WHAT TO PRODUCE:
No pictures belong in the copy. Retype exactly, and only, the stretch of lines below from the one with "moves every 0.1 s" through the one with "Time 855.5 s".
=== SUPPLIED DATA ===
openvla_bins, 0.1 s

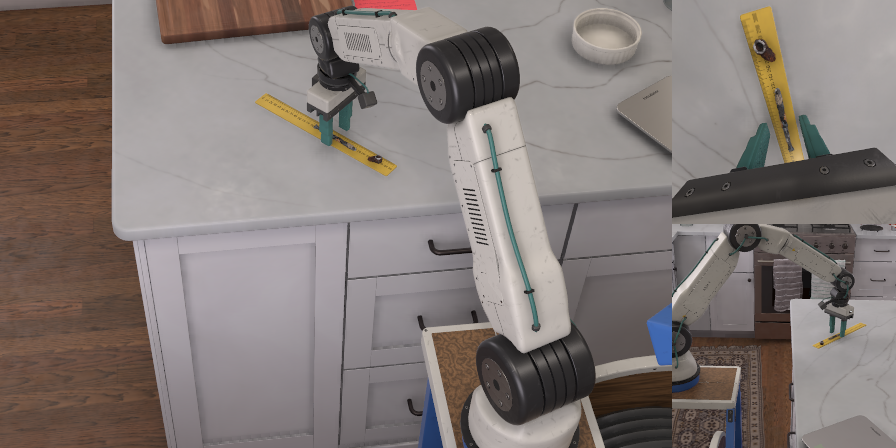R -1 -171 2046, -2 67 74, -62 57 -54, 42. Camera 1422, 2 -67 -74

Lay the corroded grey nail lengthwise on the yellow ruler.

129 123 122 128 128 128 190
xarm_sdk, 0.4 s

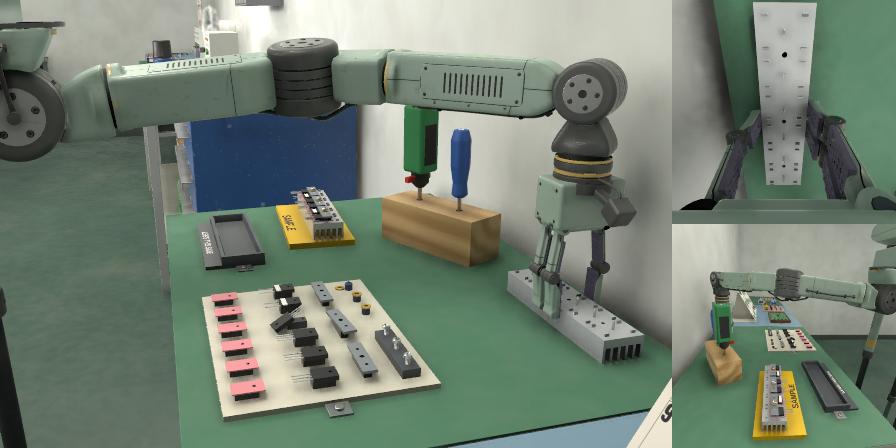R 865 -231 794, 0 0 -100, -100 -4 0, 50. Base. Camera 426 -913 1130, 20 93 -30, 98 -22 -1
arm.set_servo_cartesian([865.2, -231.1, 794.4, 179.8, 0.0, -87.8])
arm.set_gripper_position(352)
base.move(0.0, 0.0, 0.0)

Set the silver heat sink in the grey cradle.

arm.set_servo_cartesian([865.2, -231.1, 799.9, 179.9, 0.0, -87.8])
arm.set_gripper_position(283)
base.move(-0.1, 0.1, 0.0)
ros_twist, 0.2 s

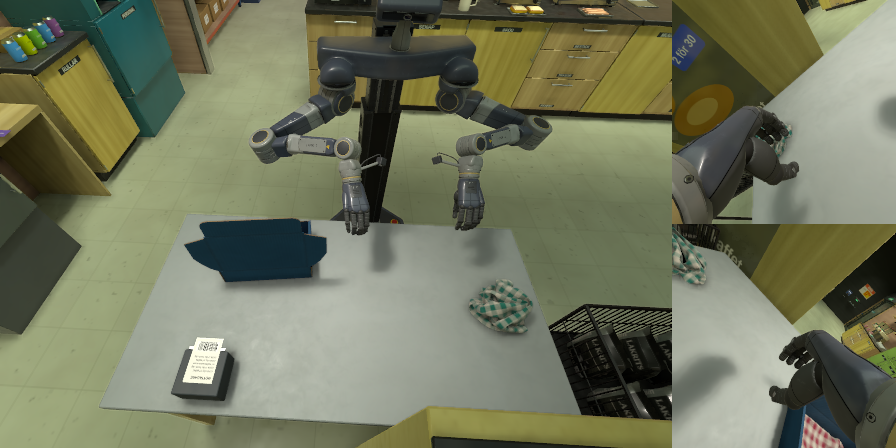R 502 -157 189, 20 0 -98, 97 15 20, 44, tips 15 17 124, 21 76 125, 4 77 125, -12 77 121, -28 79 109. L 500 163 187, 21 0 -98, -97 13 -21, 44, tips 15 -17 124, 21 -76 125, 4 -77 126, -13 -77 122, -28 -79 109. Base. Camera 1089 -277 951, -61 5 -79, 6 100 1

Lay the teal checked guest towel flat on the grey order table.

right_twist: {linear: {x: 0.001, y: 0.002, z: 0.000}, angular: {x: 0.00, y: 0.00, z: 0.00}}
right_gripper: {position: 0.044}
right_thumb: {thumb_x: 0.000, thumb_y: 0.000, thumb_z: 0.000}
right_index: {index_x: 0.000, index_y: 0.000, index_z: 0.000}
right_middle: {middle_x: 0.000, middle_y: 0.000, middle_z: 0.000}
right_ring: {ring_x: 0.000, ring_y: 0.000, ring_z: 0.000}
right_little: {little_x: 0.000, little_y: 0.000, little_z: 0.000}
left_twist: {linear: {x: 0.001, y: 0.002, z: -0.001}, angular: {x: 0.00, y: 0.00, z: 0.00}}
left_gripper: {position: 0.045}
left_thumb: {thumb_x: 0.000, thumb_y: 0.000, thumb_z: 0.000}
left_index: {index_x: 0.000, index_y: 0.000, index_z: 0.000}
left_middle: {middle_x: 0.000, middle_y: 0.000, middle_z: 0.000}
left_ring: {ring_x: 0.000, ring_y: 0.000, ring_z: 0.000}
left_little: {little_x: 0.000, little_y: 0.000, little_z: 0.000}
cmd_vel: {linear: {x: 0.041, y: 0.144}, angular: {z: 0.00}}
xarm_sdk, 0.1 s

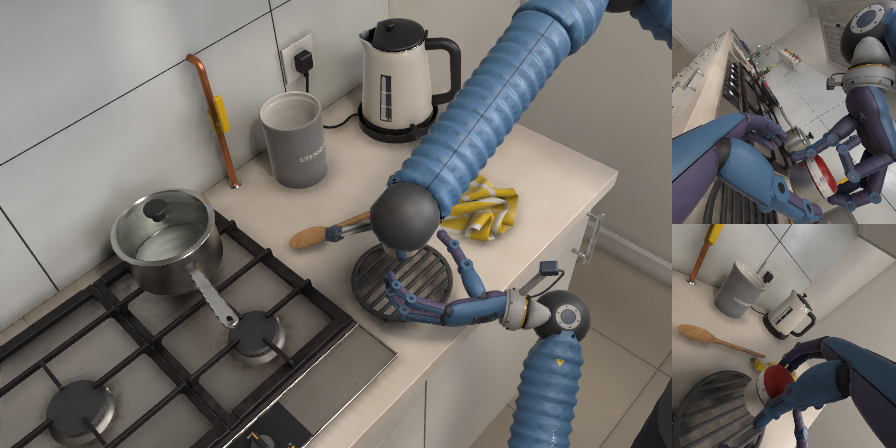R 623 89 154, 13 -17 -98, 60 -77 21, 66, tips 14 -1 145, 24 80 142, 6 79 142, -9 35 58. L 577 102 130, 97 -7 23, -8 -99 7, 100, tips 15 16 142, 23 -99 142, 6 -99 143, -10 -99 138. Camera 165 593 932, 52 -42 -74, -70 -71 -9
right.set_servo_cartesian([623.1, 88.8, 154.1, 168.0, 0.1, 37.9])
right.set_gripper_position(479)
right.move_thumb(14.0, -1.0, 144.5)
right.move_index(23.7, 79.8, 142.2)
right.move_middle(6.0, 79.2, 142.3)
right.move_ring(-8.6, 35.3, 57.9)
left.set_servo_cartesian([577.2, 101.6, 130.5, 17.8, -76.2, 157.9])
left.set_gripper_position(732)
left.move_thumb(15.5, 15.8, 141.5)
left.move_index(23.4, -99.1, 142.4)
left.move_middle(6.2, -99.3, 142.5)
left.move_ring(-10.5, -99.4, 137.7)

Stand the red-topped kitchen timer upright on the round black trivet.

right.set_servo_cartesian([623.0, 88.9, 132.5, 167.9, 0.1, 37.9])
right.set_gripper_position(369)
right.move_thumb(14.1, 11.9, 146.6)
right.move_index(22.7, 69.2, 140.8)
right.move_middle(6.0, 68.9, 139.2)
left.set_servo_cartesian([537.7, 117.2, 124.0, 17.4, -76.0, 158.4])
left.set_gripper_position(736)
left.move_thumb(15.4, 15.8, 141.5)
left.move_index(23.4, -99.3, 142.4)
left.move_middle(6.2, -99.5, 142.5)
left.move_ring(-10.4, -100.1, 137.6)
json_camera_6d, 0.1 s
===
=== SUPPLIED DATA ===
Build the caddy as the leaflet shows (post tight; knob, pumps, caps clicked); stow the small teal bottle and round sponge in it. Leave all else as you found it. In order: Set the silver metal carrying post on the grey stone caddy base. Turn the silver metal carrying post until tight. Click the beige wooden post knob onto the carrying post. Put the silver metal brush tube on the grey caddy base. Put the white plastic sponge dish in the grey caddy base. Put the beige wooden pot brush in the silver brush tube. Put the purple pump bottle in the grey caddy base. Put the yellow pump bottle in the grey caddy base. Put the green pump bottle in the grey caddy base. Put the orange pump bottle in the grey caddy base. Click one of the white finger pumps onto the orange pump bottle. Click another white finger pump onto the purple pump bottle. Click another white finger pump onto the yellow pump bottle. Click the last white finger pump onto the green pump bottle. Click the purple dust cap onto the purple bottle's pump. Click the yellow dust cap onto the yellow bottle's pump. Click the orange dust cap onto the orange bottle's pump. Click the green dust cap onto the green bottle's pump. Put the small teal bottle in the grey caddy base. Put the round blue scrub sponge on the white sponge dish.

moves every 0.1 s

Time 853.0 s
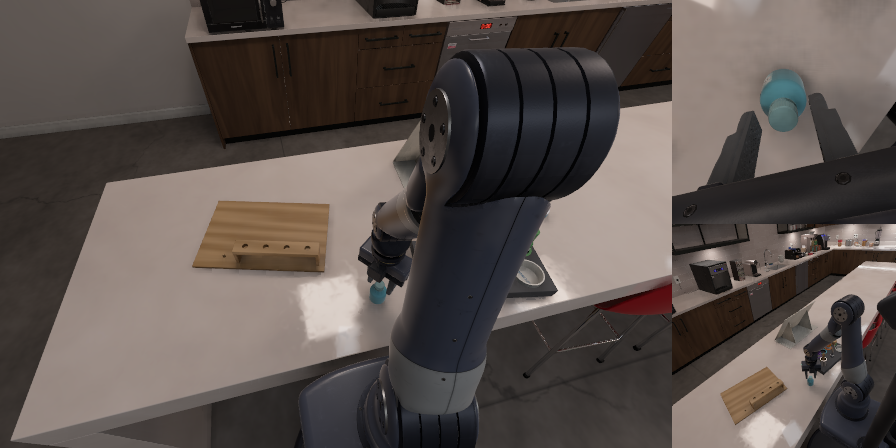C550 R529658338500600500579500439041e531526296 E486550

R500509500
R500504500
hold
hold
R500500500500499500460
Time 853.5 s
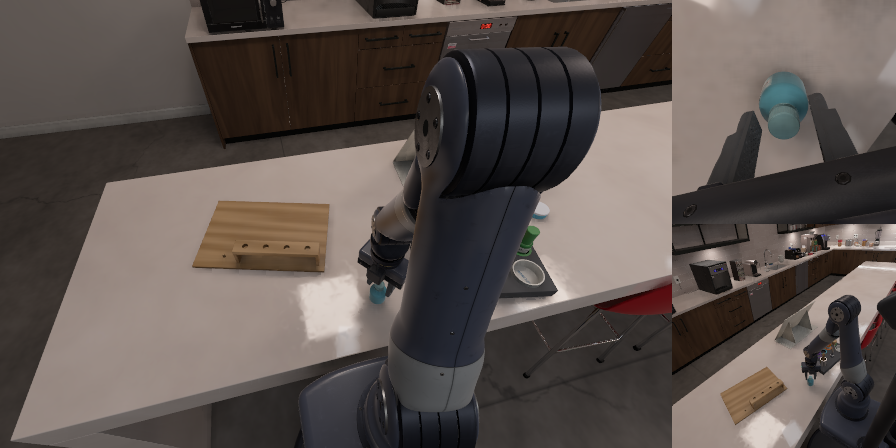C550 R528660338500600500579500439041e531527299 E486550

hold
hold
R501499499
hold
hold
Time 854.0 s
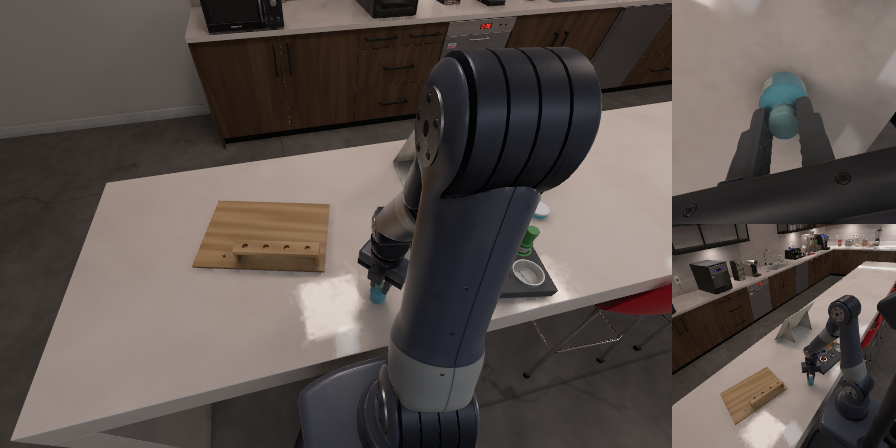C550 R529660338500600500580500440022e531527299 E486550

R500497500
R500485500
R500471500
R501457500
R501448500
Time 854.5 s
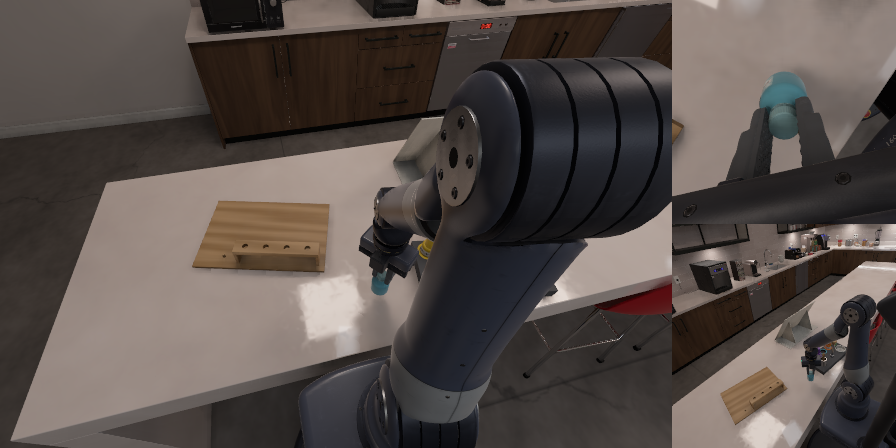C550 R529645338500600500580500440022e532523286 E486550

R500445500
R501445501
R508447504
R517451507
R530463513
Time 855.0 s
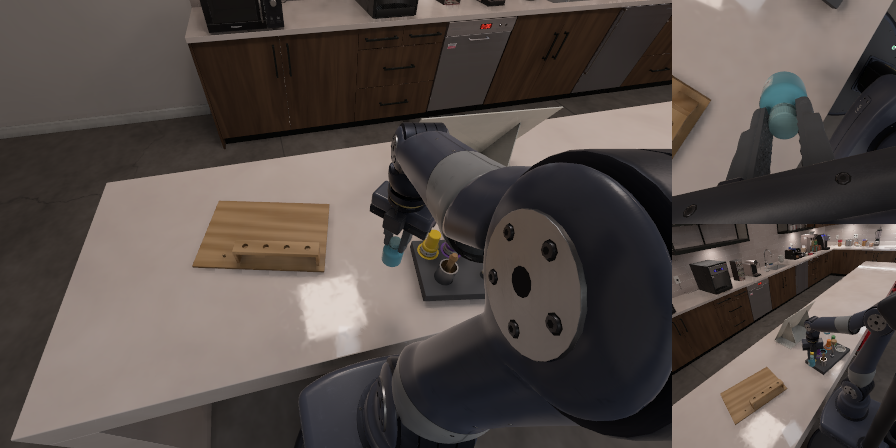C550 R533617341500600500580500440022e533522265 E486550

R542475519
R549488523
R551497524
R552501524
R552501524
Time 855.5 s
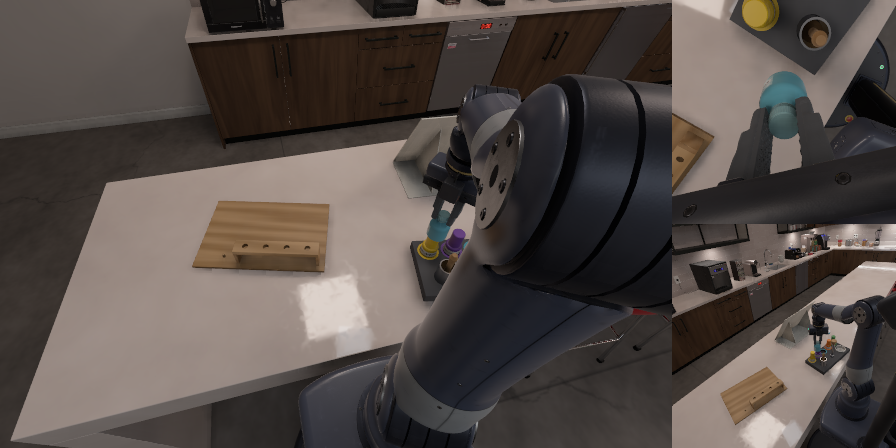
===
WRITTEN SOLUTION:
moves every 0.1 s

Time 853.0 s
C550 R529658338500600500579500439041e531526296 E486550

R500509500
R500504500
hold
hold
R500500500500499500460
Time 853.5 s
C550 R528660338500600500579500439041e531527299 E486550

hold
hold
R501499499
hold
hold
Time 854.0 s
C550 R529660338500600500580500440022e531527299 E486550

R500497500
R500485500
R500471500
R501457500
R501448500
Time 854.5 s
C550 R529645338500600500580500440022e532523286 E486550

R500445500
R501445501
R508447504
R517451507
R530463513
Time 855.0 s
C550 R533617341500600500580500440022e533522265 E486550

R542475519
R549488523
R551497524
R552501524
R552501524
Time 855.5 s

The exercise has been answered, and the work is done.